Wednesday, November 8, 2023

"The Merrily Effect": Flops Deserving of Revival

With the epic success of the current Broadway revival of Merrily We Roll Along, I've been thinking about other big Broadway Flops that could possibly turn around with the right team behind it. Let's call it "The Merrily Effect."

"The Merrily Effect": 
Flops Deserving a Revival 

From the 80s:

(1984-85 season; 25 previews, 71 performances)
With its themes of racial, economic and sexual tensions set against the show-bizzy world of burlesque, I think modern audiences are ready for a revival. Dark and unrelenting, yet optimistic and powerful, the right director and someone to tighten up the book could make this the hit it deserves to be.

Wind in the Willows
(1985-86 season; 25 previews, 4 performances)
Despite a cast full of future Broadway stars (Nathan Lane played Toad), and Tony nominations for book and score, this was a fast flop. But I suspect that Broadway audiences are much more accepting of clever, fanciful, "family-friendly" shows featuring actors as animals. This classic tale has easy to digest plotting, while still tackling important themes. I wonder what Tina Landau might do with this property?

From the 90s:


Shogun: The Musical 
(1990-91 season; 18 previews, 72 performances)
I actually saw this show more than once, and I am confident there is a hit musical to be found in there. A contemporary re-look at the show - a deeper focus on Japanese culture and history, with less stereotyping would be a great place to start. And, while I loved the spectacle of it all, maybe a "less is more" stylized approach would heighten the story and conflicts. A show doesn't have to be overwhelming to retain an epic feel.

The Capeman
(1997-98 season; 59 previews, 68 performances)
Considering how it turned out for him, I doubt Paul Simon would be willing to revisit his score.
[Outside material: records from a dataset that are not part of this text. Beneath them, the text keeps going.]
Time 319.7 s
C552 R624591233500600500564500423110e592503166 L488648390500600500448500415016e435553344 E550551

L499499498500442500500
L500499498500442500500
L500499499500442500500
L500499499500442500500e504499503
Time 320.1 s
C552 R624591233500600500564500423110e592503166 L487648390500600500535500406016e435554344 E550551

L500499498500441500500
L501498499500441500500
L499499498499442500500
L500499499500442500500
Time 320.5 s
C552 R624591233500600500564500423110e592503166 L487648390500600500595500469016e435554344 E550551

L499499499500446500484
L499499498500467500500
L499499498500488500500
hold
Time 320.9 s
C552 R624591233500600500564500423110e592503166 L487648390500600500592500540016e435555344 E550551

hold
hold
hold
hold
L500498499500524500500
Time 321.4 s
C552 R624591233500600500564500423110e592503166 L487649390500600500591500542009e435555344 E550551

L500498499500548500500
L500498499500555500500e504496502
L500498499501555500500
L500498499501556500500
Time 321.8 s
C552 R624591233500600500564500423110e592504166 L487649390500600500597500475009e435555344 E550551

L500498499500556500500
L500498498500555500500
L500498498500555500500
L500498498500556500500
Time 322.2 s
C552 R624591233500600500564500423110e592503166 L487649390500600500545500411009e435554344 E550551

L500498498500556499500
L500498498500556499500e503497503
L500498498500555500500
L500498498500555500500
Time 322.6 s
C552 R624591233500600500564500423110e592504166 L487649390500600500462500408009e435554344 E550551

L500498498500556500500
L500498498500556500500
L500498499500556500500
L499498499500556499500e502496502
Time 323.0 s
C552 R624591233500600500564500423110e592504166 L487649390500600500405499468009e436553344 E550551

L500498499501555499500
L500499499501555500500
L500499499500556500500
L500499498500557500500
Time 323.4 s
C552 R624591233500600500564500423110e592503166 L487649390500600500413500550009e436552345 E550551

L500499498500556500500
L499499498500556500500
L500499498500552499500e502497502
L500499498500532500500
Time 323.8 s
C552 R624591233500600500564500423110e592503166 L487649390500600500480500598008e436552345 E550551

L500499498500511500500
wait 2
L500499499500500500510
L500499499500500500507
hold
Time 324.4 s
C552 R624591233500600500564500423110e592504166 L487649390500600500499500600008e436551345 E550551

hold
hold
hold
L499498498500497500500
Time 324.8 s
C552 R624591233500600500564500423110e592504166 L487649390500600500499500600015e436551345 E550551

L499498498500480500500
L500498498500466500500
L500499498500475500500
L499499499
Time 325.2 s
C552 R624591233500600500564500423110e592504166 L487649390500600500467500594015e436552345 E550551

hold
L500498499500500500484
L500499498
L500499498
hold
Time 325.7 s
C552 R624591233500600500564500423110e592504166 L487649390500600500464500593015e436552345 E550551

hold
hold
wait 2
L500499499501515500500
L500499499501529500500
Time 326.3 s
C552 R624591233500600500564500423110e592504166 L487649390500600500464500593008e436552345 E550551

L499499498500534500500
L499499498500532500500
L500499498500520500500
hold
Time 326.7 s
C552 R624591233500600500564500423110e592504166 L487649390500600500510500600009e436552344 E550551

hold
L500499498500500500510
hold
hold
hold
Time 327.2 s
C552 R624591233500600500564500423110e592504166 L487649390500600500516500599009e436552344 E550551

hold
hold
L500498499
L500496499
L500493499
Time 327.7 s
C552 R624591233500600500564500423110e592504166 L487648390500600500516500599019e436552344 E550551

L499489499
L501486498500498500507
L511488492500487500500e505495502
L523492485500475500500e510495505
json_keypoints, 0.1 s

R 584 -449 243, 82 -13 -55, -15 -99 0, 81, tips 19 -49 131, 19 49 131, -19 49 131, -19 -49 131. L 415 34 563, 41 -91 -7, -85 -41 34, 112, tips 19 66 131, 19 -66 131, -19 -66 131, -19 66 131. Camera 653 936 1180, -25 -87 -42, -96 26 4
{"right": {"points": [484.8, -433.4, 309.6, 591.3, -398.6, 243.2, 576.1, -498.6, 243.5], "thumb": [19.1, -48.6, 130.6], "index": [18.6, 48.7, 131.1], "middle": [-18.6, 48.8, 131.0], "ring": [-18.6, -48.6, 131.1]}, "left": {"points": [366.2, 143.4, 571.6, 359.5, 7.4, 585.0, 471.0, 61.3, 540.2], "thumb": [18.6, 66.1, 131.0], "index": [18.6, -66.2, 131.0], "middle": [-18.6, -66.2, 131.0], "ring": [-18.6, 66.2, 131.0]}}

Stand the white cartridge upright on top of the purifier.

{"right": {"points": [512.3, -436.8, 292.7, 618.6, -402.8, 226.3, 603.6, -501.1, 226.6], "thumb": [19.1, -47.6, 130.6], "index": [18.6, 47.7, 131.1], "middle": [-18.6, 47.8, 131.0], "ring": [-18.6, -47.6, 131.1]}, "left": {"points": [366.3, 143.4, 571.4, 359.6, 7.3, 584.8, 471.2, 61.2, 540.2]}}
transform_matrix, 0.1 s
To be honest, the score wasn't the issue here. It was the book that felt busy, muddled and either too one-sided or too undecided, depending on your point of view. Today's audiences are much more willing to engage with real-life stories of injustice (see Parade). Some tightening, along with the right director (Lin-Manuel Miranda, maybe?) could make this important work a success.


  1. All these are terrible choices

  2. Thank you for your response, anonymous. I'd love to hear your suggestions for shows from those decades or maybe the 2000s and 2010s, as I'm preparing a similar article for publication soon.